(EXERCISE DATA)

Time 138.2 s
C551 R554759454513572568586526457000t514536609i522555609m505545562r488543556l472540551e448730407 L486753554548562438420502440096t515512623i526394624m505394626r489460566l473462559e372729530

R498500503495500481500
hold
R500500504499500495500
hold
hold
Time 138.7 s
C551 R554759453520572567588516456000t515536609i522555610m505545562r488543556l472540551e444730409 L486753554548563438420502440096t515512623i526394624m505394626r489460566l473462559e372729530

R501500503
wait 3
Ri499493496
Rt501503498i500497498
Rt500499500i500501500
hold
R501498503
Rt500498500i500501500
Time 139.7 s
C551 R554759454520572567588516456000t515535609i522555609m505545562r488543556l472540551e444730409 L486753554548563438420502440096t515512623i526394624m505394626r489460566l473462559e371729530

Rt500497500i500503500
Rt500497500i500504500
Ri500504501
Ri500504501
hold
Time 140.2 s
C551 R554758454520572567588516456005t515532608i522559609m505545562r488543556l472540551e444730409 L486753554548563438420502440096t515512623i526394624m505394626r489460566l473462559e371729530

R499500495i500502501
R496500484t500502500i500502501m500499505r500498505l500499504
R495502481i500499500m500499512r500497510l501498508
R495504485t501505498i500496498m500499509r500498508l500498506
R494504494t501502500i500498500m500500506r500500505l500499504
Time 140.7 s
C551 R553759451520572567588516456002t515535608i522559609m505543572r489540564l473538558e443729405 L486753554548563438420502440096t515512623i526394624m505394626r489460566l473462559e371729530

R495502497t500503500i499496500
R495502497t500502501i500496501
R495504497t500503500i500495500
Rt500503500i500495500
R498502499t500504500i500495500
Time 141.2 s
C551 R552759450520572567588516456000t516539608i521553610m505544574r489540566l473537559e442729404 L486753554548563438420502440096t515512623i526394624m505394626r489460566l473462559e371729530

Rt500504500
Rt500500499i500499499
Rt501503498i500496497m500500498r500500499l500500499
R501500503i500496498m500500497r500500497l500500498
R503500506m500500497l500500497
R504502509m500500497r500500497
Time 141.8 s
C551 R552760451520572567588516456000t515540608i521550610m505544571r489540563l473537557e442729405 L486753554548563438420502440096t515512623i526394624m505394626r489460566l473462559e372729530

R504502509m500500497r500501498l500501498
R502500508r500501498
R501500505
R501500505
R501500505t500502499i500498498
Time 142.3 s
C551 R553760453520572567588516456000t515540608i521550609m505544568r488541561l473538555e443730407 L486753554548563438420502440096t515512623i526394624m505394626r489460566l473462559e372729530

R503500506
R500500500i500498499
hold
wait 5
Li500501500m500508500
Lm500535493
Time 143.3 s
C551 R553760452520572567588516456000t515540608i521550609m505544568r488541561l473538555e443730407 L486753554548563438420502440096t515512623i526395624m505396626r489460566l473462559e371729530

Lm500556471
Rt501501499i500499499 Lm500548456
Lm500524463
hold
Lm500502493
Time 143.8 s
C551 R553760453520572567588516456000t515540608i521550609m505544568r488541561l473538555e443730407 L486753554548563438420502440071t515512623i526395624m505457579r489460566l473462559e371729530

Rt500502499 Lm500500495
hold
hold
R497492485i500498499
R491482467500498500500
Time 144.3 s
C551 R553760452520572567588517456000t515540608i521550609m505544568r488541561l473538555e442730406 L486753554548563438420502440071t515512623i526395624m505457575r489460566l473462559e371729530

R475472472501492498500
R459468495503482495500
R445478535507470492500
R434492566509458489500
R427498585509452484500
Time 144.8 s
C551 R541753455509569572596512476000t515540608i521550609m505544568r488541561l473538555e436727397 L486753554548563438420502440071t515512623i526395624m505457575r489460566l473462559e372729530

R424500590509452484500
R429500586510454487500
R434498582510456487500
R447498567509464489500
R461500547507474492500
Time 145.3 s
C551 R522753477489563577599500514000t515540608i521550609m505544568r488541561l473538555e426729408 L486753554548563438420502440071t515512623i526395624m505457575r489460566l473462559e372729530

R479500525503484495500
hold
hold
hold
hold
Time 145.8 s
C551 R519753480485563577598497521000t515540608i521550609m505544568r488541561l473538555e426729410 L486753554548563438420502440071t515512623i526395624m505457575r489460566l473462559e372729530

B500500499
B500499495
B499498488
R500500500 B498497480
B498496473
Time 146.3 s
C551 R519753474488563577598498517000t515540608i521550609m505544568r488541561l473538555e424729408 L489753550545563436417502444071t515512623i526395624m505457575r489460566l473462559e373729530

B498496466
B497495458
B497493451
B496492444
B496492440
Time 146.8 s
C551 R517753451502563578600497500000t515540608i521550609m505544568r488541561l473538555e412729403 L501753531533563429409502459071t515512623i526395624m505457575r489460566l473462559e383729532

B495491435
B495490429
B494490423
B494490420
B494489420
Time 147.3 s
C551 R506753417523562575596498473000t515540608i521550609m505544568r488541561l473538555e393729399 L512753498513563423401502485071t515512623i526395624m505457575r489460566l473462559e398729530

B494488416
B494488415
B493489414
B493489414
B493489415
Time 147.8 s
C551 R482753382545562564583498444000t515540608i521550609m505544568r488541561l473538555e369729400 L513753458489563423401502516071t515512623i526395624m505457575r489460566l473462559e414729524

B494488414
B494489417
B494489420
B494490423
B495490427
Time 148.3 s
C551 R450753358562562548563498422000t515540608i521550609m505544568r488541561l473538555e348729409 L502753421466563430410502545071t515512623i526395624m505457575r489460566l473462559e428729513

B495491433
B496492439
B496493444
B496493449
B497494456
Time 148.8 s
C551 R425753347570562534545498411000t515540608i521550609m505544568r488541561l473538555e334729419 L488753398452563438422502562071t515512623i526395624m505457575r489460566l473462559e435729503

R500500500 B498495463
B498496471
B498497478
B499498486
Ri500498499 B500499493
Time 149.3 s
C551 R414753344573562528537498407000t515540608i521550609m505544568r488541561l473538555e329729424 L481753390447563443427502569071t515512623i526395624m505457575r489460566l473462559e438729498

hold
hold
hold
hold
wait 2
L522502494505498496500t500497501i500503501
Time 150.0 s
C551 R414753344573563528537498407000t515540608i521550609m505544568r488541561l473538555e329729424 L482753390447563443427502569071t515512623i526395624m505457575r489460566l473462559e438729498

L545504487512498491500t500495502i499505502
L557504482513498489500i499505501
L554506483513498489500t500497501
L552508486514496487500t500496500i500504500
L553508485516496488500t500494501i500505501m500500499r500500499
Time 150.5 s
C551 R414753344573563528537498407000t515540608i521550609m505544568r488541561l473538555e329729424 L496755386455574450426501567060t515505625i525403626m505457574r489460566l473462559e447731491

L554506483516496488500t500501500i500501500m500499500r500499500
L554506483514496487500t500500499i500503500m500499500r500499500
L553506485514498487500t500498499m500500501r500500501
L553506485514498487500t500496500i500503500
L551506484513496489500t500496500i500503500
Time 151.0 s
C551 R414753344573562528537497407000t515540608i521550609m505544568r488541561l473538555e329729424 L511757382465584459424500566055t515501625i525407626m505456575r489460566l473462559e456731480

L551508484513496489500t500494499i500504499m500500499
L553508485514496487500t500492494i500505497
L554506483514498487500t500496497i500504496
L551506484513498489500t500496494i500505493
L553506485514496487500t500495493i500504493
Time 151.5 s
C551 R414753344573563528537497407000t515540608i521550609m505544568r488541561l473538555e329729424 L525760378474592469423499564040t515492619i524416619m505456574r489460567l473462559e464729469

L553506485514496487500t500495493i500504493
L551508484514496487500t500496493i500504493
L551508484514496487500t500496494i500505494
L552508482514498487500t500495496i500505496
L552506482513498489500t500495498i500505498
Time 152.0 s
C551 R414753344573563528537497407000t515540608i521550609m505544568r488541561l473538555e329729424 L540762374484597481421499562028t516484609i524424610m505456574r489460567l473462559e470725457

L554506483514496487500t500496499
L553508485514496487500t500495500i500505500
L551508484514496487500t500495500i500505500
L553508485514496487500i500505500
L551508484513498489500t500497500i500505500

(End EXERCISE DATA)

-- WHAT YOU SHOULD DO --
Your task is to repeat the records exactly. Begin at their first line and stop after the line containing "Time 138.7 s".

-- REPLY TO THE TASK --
Time 138.2 s
C551 R554759454513572568586526457000t514536609i522555609m505545562r488543556l472540551e448730407 L486753554548562438420502440096t515512623i526394624m505394626r489460566l473462559e372729530

R498500503495500481500
hold
R500500504499500495500
hold
hold
Time 138.7 s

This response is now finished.